宰相中将祐純、弟近純蔵人少将、宮あこの侍従達は格子の内側で母屋の御簾を上げて演奏を聴いていた。
仲忠は階段をゆっくりと上って格子と御簾の間から見ようと穴を捜すが、とても造りが立派で隙間がない。部屋に入る方法がないので、どうしようかと立っていた。その様な中で演奏会は夜半まで続いた。

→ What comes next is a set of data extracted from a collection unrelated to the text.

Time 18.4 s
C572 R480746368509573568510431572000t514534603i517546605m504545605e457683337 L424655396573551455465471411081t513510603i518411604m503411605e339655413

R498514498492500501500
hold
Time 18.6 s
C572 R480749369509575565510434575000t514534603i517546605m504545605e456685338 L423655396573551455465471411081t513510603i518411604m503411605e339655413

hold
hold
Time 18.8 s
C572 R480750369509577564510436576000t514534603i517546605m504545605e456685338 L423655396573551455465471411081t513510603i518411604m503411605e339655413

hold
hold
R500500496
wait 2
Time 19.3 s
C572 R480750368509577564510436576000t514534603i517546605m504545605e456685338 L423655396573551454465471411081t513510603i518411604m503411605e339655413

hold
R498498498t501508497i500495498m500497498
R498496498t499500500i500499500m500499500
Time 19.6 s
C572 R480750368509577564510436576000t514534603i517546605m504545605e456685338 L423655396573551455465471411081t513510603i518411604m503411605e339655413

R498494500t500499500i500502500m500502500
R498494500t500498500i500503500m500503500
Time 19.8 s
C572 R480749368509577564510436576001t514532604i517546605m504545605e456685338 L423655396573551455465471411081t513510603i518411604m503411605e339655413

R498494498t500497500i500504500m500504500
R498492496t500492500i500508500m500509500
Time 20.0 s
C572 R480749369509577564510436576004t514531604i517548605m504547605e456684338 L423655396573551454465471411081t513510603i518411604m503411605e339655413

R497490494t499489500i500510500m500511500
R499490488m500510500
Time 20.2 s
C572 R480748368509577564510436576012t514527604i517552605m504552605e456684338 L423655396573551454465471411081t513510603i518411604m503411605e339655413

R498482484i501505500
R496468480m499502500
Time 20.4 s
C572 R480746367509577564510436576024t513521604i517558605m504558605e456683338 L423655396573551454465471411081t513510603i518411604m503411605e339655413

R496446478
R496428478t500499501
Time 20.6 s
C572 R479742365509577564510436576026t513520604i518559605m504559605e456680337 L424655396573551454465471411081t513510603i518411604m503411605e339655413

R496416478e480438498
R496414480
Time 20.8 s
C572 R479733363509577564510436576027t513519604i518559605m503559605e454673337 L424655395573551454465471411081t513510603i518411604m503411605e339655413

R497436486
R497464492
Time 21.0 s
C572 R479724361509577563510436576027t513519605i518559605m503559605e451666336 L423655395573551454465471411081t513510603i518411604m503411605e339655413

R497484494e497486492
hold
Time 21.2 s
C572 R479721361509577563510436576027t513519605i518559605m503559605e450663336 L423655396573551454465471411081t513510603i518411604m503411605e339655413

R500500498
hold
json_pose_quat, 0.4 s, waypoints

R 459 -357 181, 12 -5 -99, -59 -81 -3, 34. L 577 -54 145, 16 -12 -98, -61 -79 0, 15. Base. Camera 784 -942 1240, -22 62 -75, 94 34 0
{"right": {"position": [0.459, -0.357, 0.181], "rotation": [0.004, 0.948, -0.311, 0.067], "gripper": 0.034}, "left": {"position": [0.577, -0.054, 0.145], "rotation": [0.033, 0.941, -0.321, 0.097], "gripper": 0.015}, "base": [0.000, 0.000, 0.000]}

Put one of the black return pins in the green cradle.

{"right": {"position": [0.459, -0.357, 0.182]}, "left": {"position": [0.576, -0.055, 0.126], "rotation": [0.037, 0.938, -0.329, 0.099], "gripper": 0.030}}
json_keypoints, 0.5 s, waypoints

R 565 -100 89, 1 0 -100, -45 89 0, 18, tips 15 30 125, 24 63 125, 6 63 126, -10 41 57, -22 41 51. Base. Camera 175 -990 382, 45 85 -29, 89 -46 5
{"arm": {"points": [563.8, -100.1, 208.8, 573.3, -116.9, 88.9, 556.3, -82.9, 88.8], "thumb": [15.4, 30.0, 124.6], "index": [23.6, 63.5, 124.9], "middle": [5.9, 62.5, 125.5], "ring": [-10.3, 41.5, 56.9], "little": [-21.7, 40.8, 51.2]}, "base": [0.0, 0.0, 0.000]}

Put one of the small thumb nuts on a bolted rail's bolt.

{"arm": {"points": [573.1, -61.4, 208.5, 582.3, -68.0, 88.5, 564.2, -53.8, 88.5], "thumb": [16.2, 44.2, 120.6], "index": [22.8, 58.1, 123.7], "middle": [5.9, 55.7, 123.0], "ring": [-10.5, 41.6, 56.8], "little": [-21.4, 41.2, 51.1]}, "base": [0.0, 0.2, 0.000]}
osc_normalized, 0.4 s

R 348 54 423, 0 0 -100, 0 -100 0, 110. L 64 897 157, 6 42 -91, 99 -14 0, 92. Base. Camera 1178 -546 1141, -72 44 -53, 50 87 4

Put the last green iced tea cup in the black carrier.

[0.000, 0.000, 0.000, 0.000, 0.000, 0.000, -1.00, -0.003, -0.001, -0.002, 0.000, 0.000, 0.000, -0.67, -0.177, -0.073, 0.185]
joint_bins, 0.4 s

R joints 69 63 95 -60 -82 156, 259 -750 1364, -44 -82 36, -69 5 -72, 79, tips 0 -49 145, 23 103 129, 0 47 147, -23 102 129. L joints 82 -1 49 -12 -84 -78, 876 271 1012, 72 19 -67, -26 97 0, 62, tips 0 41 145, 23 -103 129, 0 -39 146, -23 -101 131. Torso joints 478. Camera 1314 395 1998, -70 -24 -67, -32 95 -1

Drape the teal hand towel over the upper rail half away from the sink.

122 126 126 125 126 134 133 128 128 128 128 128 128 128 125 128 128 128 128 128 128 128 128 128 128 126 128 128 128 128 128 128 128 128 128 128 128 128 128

藤壺と一宮は、遊びが済んで料理などを食べて休もうと、横になろうとしているところに、仲忠はわざと大きな咳などをして、
「孫王女房は此方か」
と声を出すと、宮達や藤壺が驚いて、藤壺は一宮に
「嫌だはね、どうしたことでしょう。仲忠はいつもこのような無茶なことをなさいますの」
と言って黙って仕舞われた。祐純驚いてお出でになって、仲忠の座を造りなどと迎えを整えると仲忠は、
「此処へ宿直に参ったのです。貴方の宿直の場所に行きましょう」
と言うので、中に招じ入れてる。
仲忠が南向きの居間にいる。南と西の隅にある縁を刳り物にした変わった屏風、座った座布団は縁が唐錦で作られてある。いづれも涼中将が調えた。
宮達や藤壺は仲忠が気の毒になり奥に入られた。仲忠、祐純は部屋の内に、それ以外の正頼の子供達と供の者は格子の外の簀の子にいた。
仲忠は女房の孫王を通して一宮に
「三条(父兼雅と母が住む)に行きまして、帰りが今になりました。気に掛かりお迎えに上がりました。今夜はお帰りには成りませんか」
と尋ねると、一宮は
「藤壺には久しぶりにやっとお会いしたので、しばらくは此処にいたいと思います。犬宮を置いて参りましたので、よろしくお願いいたします」
仲忠は、私を乳母扱いなさるのは、以ての外である、と思う。
夜が更けていくので祐純は、
「おかしな事に今夜は昔そぞろ歩きをしたことを思い出しました。貴方もこうしてお歩きになったのでしょう」
お互いに話していると夜が明けたので仲忠は早朝に帰って行った。一宮に文を置た。
「昨夜の貴女と藤壺の合奏を、長い間聴いていました。久しぶりです、
調ぶとは音にぞ聞きし琴の音を
まことにかともひきし宵かな
(琴を弾くとは評判に聞いていたが、その音を昨夜本当に聴くことが出来て嬉しかった)(渡す相手は一宮であるが、内容は多分に藤壺を意識している)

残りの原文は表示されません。